Yes, North Carolina explicitly requires that a corporation’s bylaws govern its business, management, and structure.[1]

North Carolina Corporate Laws

  • Corporate Tax: Corporations pay 3% of their net income accordingly.[2]
  • Board: Corporations operate “under the authority of” a board of directors that is compliant with the corporate bylaws and articles of incorporation.[3]
    • Number – While the bylaws dictate how many directors are on the board, North Carolina requires that corporate boards “consist of one” director or more.[4]
    • Qualifications- Corporations define an individual’s eligibility for a director position through its bylaws since these and the articles “prescribe qualifications” for director status.[5]
    • Terms – Directors must be in place before the first shareholder meetings, at which point, shareholders elect new directors whose terms “expire at the next annual shareholders’ meeting.”[6]
    • Staggered Terms – In addition to the articles of incorporation, the bylaws can divide directors into groups, specifically “two, three, or four” where each group is assigned a unique election year.[7]
  • Officers: Officers are either described in the bylaws or “appointed by the board of directors” in a way that is consistent with the bylaws.[8]
  • Fiduciary Duty: Officers and directors prioritize the corporation’s goals while always acting “in good faith.”[9][10]

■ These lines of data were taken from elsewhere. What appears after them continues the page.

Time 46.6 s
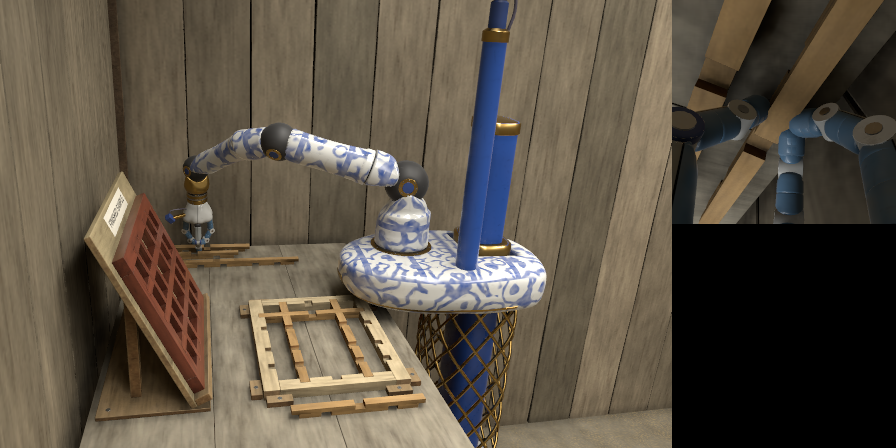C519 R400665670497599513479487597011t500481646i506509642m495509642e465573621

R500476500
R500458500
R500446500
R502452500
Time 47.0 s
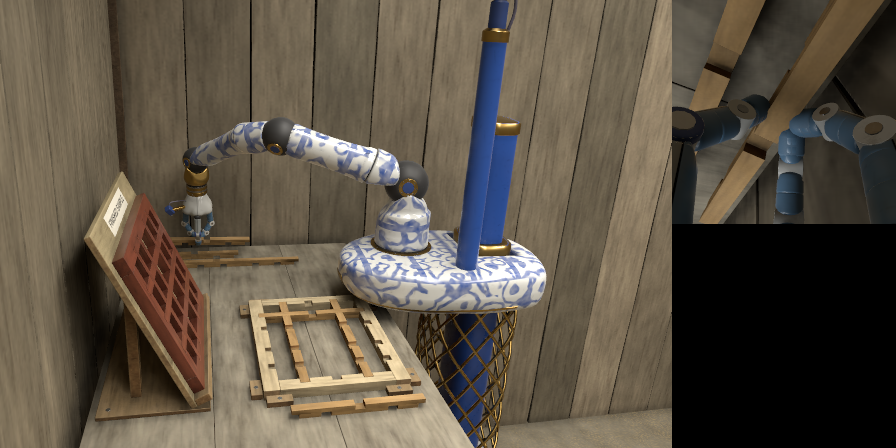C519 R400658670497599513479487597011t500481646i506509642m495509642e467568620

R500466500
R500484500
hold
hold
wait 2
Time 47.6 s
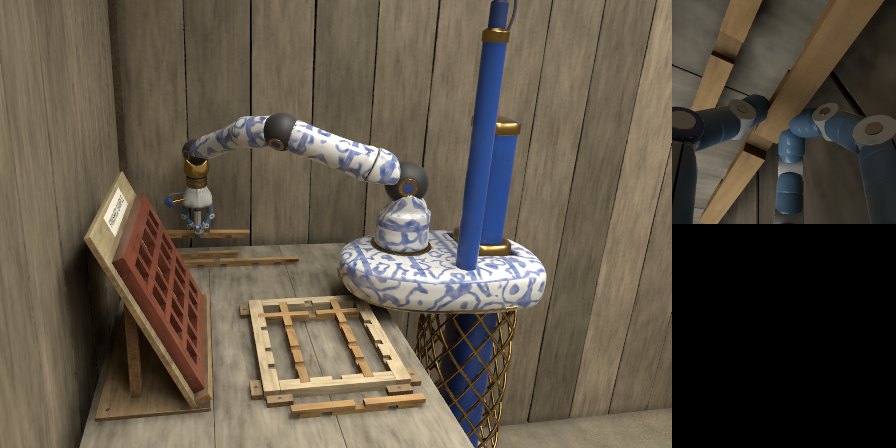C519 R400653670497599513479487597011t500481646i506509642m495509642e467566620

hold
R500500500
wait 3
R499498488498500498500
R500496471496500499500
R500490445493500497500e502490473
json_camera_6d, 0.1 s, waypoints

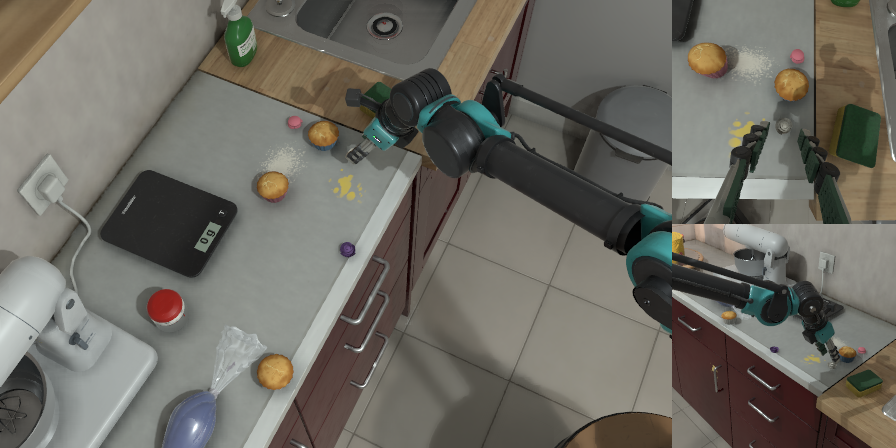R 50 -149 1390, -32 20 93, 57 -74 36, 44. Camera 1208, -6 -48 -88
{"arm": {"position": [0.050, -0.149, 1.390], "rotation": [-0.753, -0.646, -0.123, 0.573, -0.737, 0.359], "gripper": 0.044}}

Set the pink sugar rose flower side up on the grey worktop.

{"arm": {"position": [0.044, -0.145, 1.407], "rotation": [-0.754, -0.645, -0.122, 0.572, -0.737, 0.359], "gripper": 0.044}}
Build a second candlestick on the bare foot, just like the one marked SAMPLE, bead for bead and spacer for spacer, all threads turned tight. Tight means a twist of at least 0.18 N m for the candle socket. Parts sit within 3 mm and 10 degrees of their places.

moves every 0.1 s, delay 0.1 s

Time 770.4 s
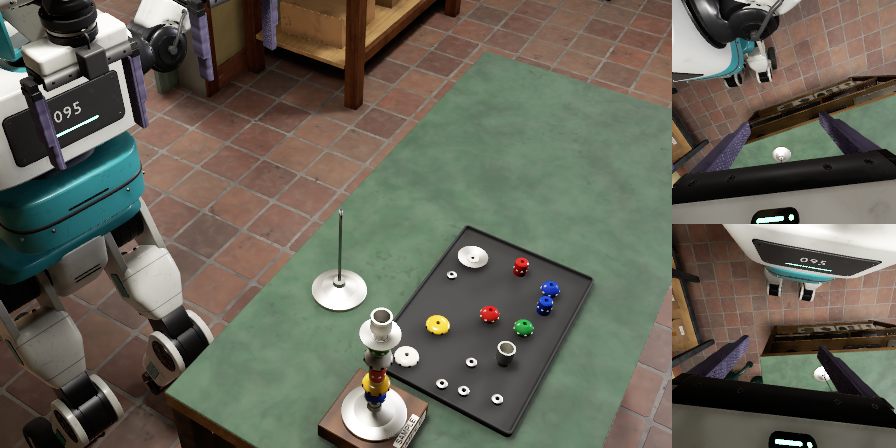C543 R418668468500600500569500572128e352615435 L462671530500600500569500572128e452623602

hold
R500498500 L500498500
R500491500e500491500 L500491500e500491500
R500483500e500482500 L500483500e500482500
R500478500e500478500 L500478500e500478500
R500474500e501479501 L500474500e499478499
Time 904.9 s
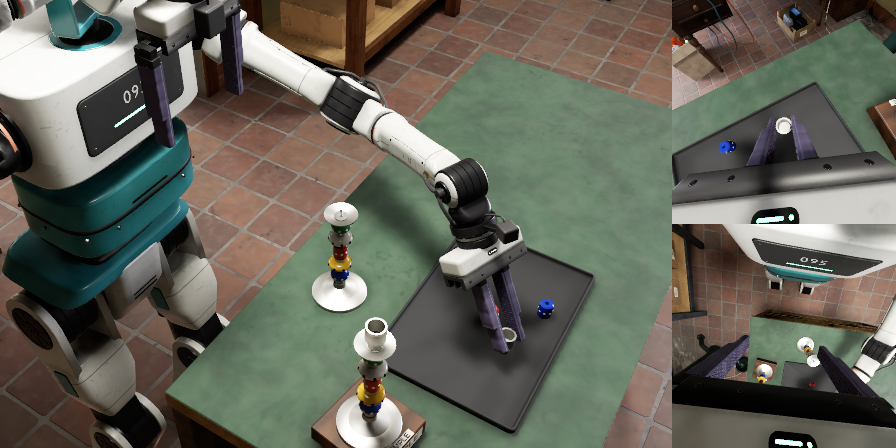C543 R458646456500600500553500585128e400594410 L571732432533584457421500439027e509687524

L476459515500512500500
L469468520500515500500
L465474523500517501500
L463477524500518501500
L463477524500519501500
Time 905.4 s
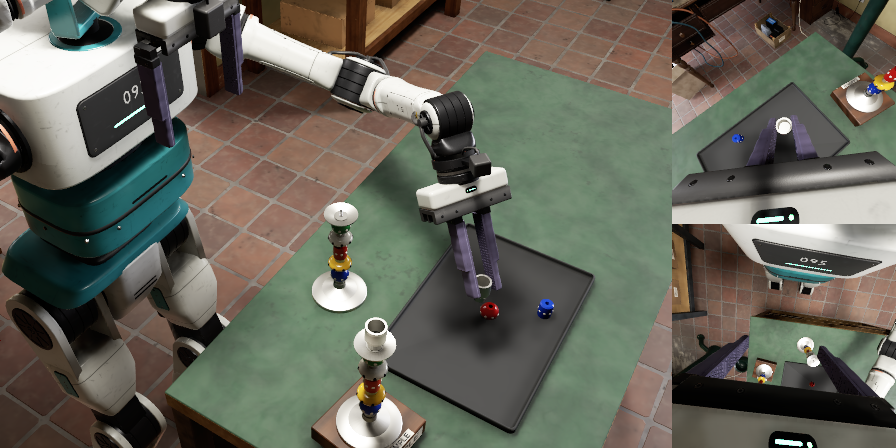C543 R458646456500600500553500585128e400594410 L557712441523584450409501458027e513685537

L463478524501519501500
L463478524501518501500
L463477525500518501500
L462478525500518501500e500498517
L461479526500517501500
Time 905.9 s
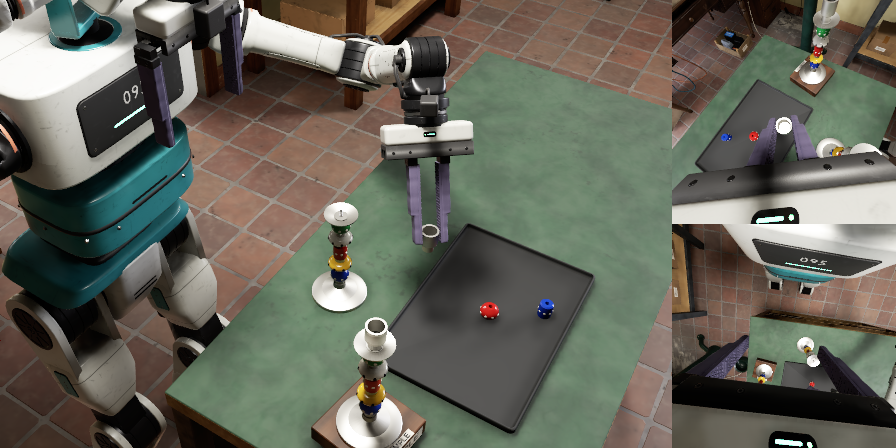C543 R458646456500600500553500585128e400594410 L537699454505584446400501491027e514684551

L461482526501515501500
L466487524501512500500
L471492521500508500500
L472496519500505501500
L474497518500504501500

  • Meetings: The bylaws or articles may prescribe otherwise; however, as a default, “all directors may participate” in meetings (regular and special) even through live remote communication.[11]
  • Quorum: The number of directors necessary for a quorum must always remain above a third of the total number of directors explicitly “specified in or fixed in” the corporation’s bylaws or articles of incorporation.[12]
  • Emergency Bylaws: Corporations adjust their procedures and policies during state-level or national emergencies through their emergency bylaws with temporary provisions such as adjusting “quorum requirements” or designating “substitute directors.”[13]